Simulate failures of Keycloak in Kubernetes
How to automate the simulation of failures Keycloak Pods in a Kubernetes environment to test the recovery of Keycloak after a failure.
Why failure testing
There is an excellent writeup about why we need chaos testing tools in general in the introduction to the chaos testing tool krkn.
Running the failure test using kc-chaos.sh
script
Preparations
-
Extract the
keycloak-benchmark-${version}.[zip|tar.gz]
file -
Make sure you can access the Kubernetes cluster from where you are planning to run the failure tests and run commands such as
kubectl get pods -n keycloak-keycloak
Simulating load
Use the Running benchmarks from the CLI guide to simulate load against a specific Kubernetes environment.
Running the failure tests
Once there is enough load going against the Keycloak application hosted on an existing Kubernetes/OpenShift cluster, execute below command to:
./kc-chaos.sh <RESULT_DIR_PATH>
Set the environment variables below to configure on how and where this script gets executed.
INITIAL_DELAY_SECS
-
Time in seconds the script waits before it triggers the first failure.
CHAOS_DELAY_SECS
-
Time in seconds the script waits between simulating failures.
PROJECT
-
Namespace of the Keycloak pods.
Running the failure test using Krkn Chaos testing framework
We integrated a Chaos testing framework krkn as part of a Taskfile Chaos.yaml and created individual tasks to run the pod-scenarios
test against different components within the multi-site setup of Keycloak on Kubernetes.

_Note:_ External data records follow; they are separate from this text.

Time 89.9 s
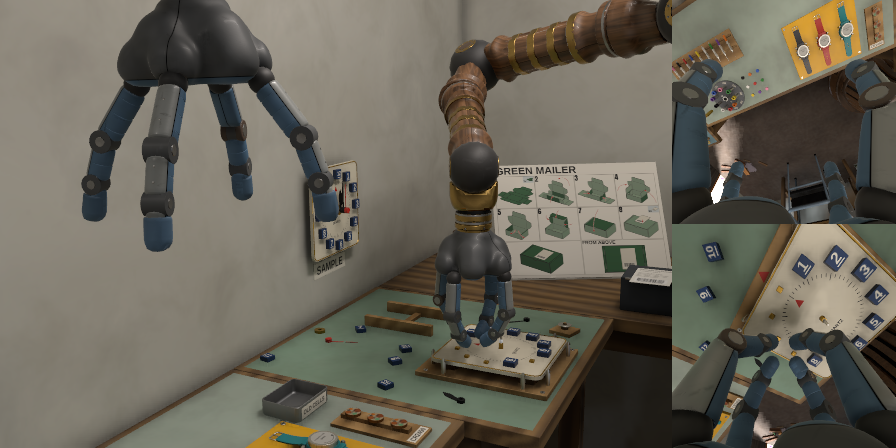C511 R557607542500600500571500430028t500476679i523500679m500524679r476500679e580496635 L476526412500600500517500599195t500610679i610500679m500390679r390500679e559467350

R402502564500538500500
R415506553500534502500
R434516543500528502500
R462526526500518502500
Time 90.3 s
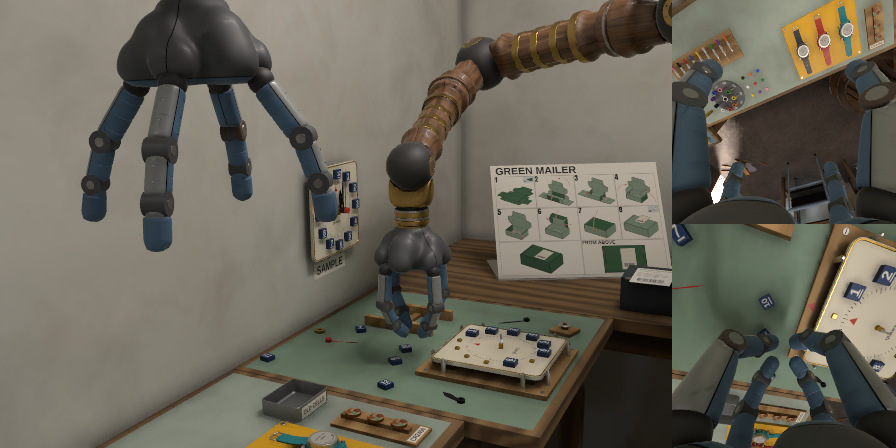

It focuses on simulating Pod failure scenarios for Keycloak and Infinispan applications.
Preparations
-
This Taskfile requires Podman/Docker to be installed and configured on the system.
-
The Kubernetes configuration file for the ROSA cluster must be available in the specified
ISPN_DIR
directory. -
Make sure to set the required environment variables before running the tasks.
-
You can customize the behavior of the tasks by overriding the default values for the variables.
kraken-pod-scenarios
This is an internal task that provides the core functionality for running Kraken pod failure scenarios. It uses the pod-scenarios image from the krkn-chaos/krkn-hub repository. The task requires the following variables:
ROSA_CLUSTER_NAME
-
The name of the ROSA cluster
POD_LABEL
-
A label selector to identify the target pods
EXPECTED_POD_COUNT
-
The expected number of pods after the disruption
ISPN_DIR
-
The directory containing the Infinispan configuration
The task sets some default values for variables like DEFAULT_NAMESPACE
, DISRUPTION_COUNT
, WAIT_DURATION
, and ITERATIONS
. It also has a precondition to ensure the existence of the Kubernetes configuration file.
kill-gossip-router
This task kills the JGroups Gossip Router pod in the Infinispan cluster. It calls the kraken-pod-scenarios
task with specific values for POD_LABEL
, DISRUPTION_COUNT
, and EXPECTED_POD_COUNT
.
Right now, the |
Limitations
-
Currently, we are not able to peek into the Krkn report which gets generated inside the kraken pod but gets removed as its ephemeral storage. This is currently planned to be fixed and tracked in a GitHub issue.